How do I tell her that sometimes she will love them and other times she will fear them?
She’s so tiny.
But I need her to know that no one owns her future breasts.
And if she chooses to show them off or cover them up, if she wants them bigger or smaller, if she wants them to nurse her babies or not, that’s for her to decide.
That no matter what — she will have to protect them.
Every month, she will have to do self-exams. And get a mammogram every year once she hits the golden age. Errands, parenting, and job responsibilities can never be an excuse to not have time to check your tatas!
It still seems so much for her effervescent shoulders to have to carry.

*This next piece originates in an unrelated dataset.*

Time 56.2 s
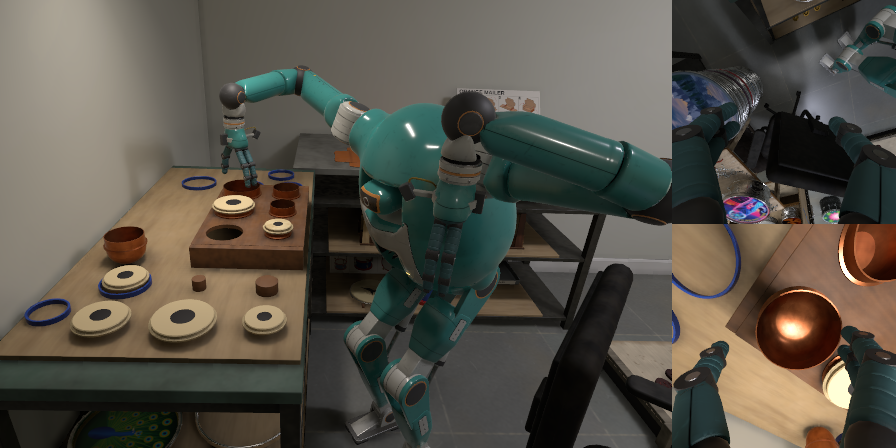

To her, breasts are just something her Barbie dolls have to help hold up their clothes, but she wants them all the same, just like I did.
So, for now, can we agree that if my daughter starts praying to You and asking for breasts, you can disregard that part of her prayer, and focus on the part where she prays for world peace?
In return, I will encourage her to pursue science so she can end breast cancer once and for all.
In the meantime, please protect as many tatas as you can, and I send prayers for all those we have lost and who have been affected by this disease. Tell Jenn I miss her posts, and I will try to keep spreading her message of prevention. And that I will plant sunflowers in my garden.